TLDR: EMRRG is a novel framework for generating X-ray medical reports that efficiently fine-tunes pre-trained Mamba networks and integrates a hybrid decoder into large language models. It achieves strong performance on benchmark datasets while requiring significantly fewer trainable parameters (2.3% of full fine-tuning), making it highly efficient for clinical applications.
A new framework called EMRRG has been introduced to enhance the generation of medical reports from X-ray images. This development is crucial for artificial intelligence in healthcare, as it aims to lessen the diagnostic burden on clinicians and reduce patient waiting times. Current models for medical report generation (MRG) often rely heavily on large language models (LLMs) but have not fully explored the potential of pre-trained vision foundation models or advanced fine-tuning techniques. Furthermore, while Transformer-based models are prevalent in vision-language tasks, non-Transformer architectures like the Mamba network have remained largely untapped for medical report generation.

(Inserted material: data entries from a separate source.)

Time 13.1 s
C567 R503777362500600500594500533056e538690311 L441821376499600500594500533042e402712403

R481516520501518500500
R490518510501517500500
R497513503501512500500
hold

The EMRRG framework addresses these gaps by efficiently fine-tuning pre-trained Mamba networks. The process begins with an X-ray image, which is first divided into patches and converted into tokens. These tokens are then processed by a vision backbone based on the State Space Model (SSM), specifically a Mamba network, to extract essential features. The researchers found that a technique called Partial LoRA yielded the best performance for this feature extraction step.

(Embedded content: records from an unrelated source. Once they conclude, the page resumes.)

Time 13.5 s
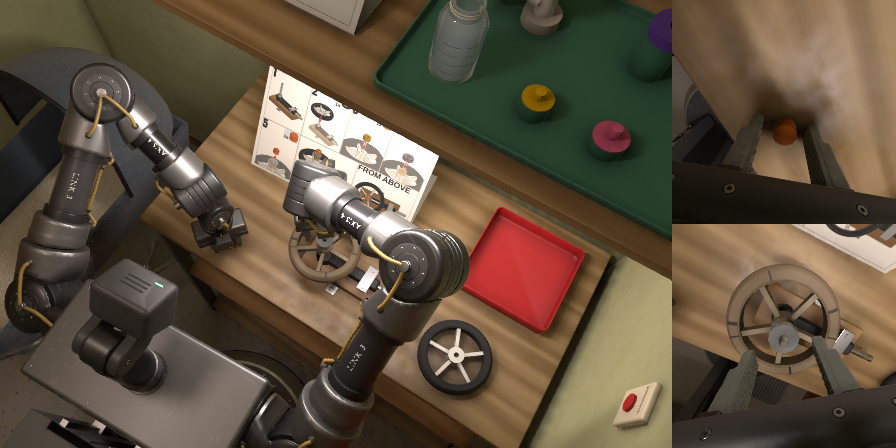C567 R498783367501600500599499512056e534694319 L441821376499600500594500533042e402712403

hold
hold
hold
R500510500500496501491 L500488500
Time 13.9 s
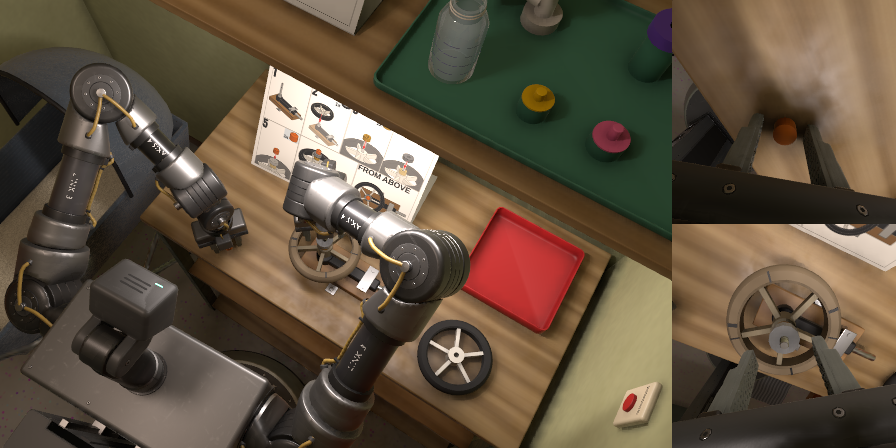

Following feature extraction, an LLM equipped with a unique hybrid decoder generates the medical report. This entire framework supports end-to-end training and has demonstrated impressive results across several widely used benchmark datasets.

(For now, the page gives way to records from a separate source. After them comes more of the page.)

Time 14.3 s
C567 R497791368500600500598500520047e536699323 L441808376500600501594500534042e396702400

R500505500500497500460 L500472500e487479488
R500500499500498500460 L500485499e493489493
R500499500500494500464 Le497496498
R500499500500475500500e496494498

Efficient Fine-Tuning with Partial LoRA
One of EMRRG’s core innovations lies in its efficient fine-tuning strategy for the Mamba network. Mamba networks contain numerous intermediate features with distinct properties. Traditional fine-tuning methods often compress all these features into a single low-rank subspace, overlooking their inherent differences. EMRRG overcomes this by introducing LoRAP(X), which selectively applies LoRA adaptations to only a portion of the weights in linear layers based on the structure of the output features, allowing for more refined parameter updates. Additionally, conventional LoRA is applied to the input projection layer to improve the quality of initial image representations, strengthening the discriminative power of features processed by the selective scan mechanism.
The Hybrid Decoder Layer
Another significant component of EMRRG is the hybrid decoder layer within the LLM. This layer extends the standard decoder by integrating a cross-attention mechanism alongside self-attention. While self-attention aggregates contextual information from preceding textual tokens, cross-attention simultaneously extracts relevant visual context from the visual tokens derived from the X-ray image. This enables the model to dynamically focus on key regions within the image, such as lesion sites, leading to more accurate and clinically relevant descriptions. A dynamic gating mechanism is also incorporated to adaptively modulate the fused output, mitigating potential information interference and enhancing training stability.
Also Read:
- Enhancing Clinical Decision Support with Specialized Medical Image Captioning
- Exploring Foundation Models in Medical Imaging: A Comprehensive Review
Performance and Efficiency
The EMRRG framework was rigorously evaluated on three public benchmark datasets: IU X-ray, MIMIC-CXR, and CheXpert Plus. The results showed that EMRRG achieves competitive or superior performance compared to existing state-of-the-art medical report generation algorithms across various natural language generation (NLG) and clinical evaluation (CE) metrics. Notably, on the CheXpert Plus dataset, EMRRG achieved state-of-the-art performance across nearly all evaluation metrics.
Beyond accuracy, EMRRG also stands out in terms of efficiency. The research highlights that the framework requires training only 2.3% of the parameters compared to full fine-tuning methods. This significant reduction in trainable parameters leads to substantially higher training efficiency, making EMRRG a more practical and scalable solution for real-world healthcare applications.
The authors, Mingzheng Zhang, Jinfeng Gao, Dan Xu, Jiangrui Yu, Yuhan Qiao, Lan Chen, Jin Tang, and Xiao Wang, have made their source code publicly available. For a deeper dive into the methodology and experimental details, the full research paper can be accessed here: EMRRG: Efficient Fine-Tuning Pre-trained X-ray Mamba Networks for Radiology Report Generation.
This work marks a notable advancement in medical report generation, providing an efficient and accurate approach to leverage cutting-edge AI models for critical healthcare tasks.